Between 3500 and 4000 species of cockroaches have been identified, with one relatively simple classification scheme dividing this group into five families as follows:
• Cryptocercidae is the most primitive family and consists of one genus with fewer than 10 species. These cockroaches live as isolated family groups in decaying logs and occur in the United States, Korea, China, and Russia. They are large, reddish brown insects that are wingless at adults.
• Blattidae is a diverse family with many genera and hundreds of species. Those classified as Periplaneta and Blatta are widely distributed, while other genera are more regional. They are large insects that tend to live outdoors. Several species are referred to locally as palmetto bugs.
• Blattellidae is also a diverse family with many genera and around 1000 species. These cockroaches are widely distributed in the world but are concentrated in the tropics and subtropics. Blattellids are mostly small outdoor cockroaches, including those called wood cockroaches. The genus Blattella contains the German cockroach.
• Blaberidae is the largest family of cockroaches, with dozens of genera and more than 2000 species. These insects are widely distributed outdoors in tropical and subtropical regions. Some members of the genus Blaberus are extremely large, reaching more than 80 mm in length. These are the most highly evolved cockroaches, having developed the ability to incubate their eggs internally and, in some species, to nourish them.
• Polyphagidae is a small family with only a few described genera and 100 to 200 species. Females of most species are wingless. These cockroaches are widely distributed in harsh environments, such as deserts and other arid climates. Some members of the genus Arenivaga have evolved structures that can absorb moisture from humid air.

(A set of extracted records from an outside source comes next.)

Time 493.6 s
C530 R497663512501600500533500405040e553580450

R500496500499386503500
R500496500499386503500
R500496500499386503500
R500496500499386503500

Other, more complex, classification schemes for cockroaches also exist, indicating that the subject is not entirely settled. In addition, insect collections from formerly unexplored locations often include many undescribed cockroach species. Thus, it is likely that the total number of extant species is much higher than the figures just given. Indeed, the vast majority of cockroaches live in the tropical regions of the world, many of which have not been adequately assessed to establish the diversity of insect life, including cockroaches, occurring there.
Cockroaches, being hemimetabolous insects, have egg, nymph, and adult stages and grow through a series of molts. They vary greatly in size, ranging from a few millimeters to over 100 mm in length. Many cockroaches are dark brown, but some are black or tan, and others show a surprising amount of color variation and cuticular color patterns. Most species have four wings as adults, and some are capable of rapid, sustained flight; others are wingless or have wings that are variously reduced in size. The majority of species are either nocturnal (or are hidden from view because of where they live), but some are diurnal. Cockroaches occupy diverse habitats, such as among or under dead or decaying leaves, under stones or rubbish, under the bark of trees, under drift materials near beaches, on flowers, leaves, grass, or brush, in the canopy of tall trees, in caves or burrows, in the nests of ants, wasps, or termites, in semiaquatic environments, and burrowing in wood. Thus, the common view of cockroaches as pests is not representative of the group as a whole.